On connaît la présence en Israël des Juifs d’Éthiopie, les Falashas, et leurs problèmes. On se souvient des opérations Moïse et Salomon, et du film "Va, vis et deviens". À cette heure, il n’y a plus guère de Falashas en Éthiopie, il ne reste surtout que des Falashmuras. Ils se sont convertis au christianisme par la force de leur misère, leur sort n’en a pas été amélioré pour autant. Acceptant une reconversion au judaïsme, ils aspirent désormais à leur alyah vers Israël. Le problème, c’est que parmi eux se sont glissés nombre d’Éthiopiens qui n’ont jamais été juifs, et rien ne distingue les uns des autres.

Récemment, Israël a décidé d’accepter six mille olims éthiopiens. Mais ils sont neuf mille à Gondar et à peu près autant à Addis Abeba. Pour l’immense majorité, originaires de petits villages, ils ont tout vendu pour se rendre dans ces deux villes où ils survivent dans la misère en espérant pouvoir partir.

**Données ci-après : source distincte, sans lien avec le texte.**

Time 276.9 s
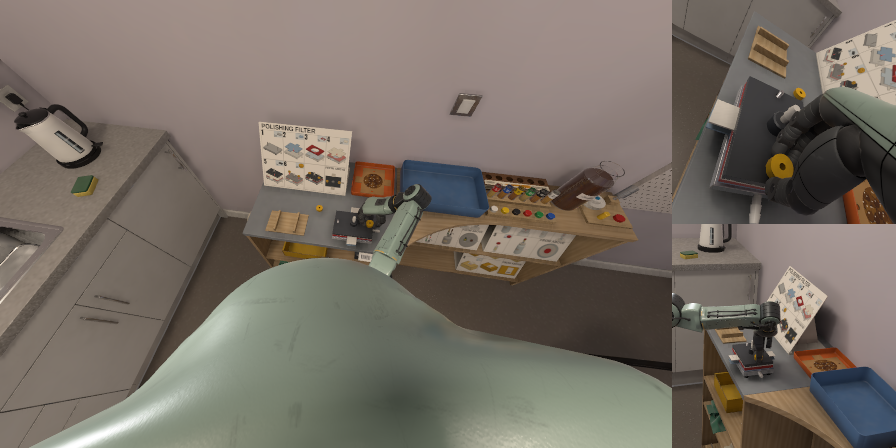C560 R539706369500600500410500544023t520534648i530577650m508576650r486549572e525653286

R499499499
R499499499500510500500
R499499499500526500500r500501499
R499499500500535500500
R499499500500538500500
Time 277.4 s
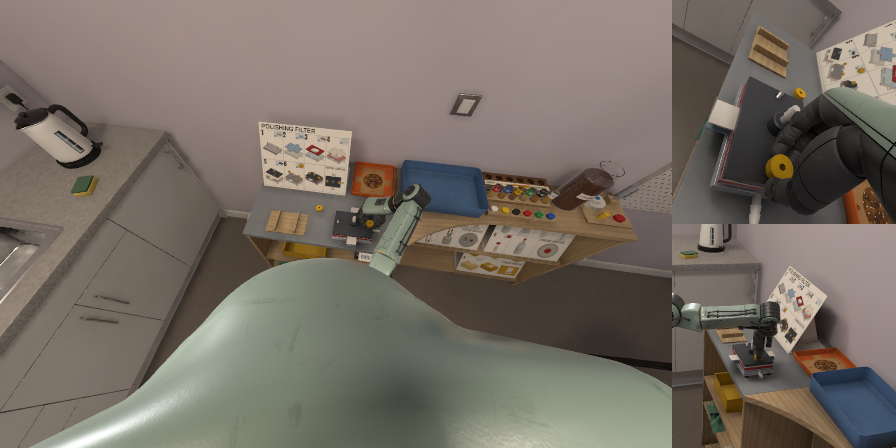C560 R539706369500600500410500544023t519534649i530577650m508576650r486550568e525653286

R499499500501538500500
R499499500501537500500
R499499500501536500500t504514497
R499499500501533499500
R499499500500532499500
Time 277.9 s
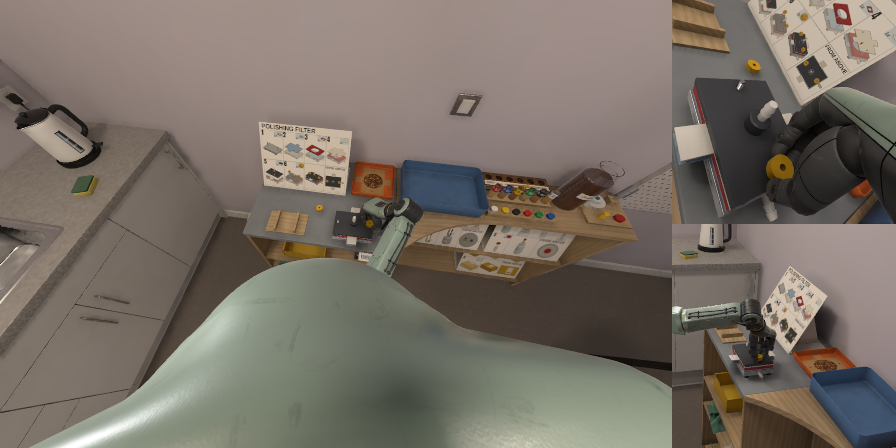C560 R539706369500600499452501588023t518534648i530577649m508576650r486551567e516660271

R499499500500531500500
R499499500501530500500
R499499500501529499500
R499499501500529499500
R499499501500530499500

Notre organisateur nous avait prévenus : apportez leur autant que vous pourrez de vêtements usagés mais en bon état. C’est une soixantaine de kilos que notre groupe de dix-neuf leur a remis un vendredi soir. À part le hazan qui, formé en Israël, pratique l’hébreu, aucun ne parle d’autre langue que l’amharique. Qui plus est beaucoup sont illettrés. Quelques enfants ont appris l’hébreu au talmud thora, c’est avec eux que le lendemain nous pourrons avoir quelques échanges.

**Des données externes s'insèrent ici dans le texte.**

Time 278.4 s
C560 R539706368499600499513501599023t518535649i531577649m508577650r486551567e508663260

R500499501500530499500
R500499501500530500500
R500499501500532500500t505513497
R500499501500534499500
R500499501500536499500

Le shabbat matin, nous étions avec la communauté à la synagogue. Un bien grand mot : c’est juste un hangar avec un toit en tôle ondulée et un seul mur contre lequel est logé le hekhal, avec un sepher thora unique importé d’Israël. Pour s’asseoir, simplement des bancs. Il y a peut-être deux cent cinquante personnes, plus de femmes que d’hommes, toutes vêtues uniformément en blanc. Toute leur religion repose depuis des siècles sur le seul Tanakh. Le rite est particulier. Le service se déroule en ghèze, langue aujourd’hui en voie d’extinction, qui leur est commune avec les chrétiens. Mais les émissaires rabbiniques leur ont fait introduire des prières et des nouveautés en hébreu. Dans ces moments, l’officiant prononce un fragment de phrase que l’assistance répète.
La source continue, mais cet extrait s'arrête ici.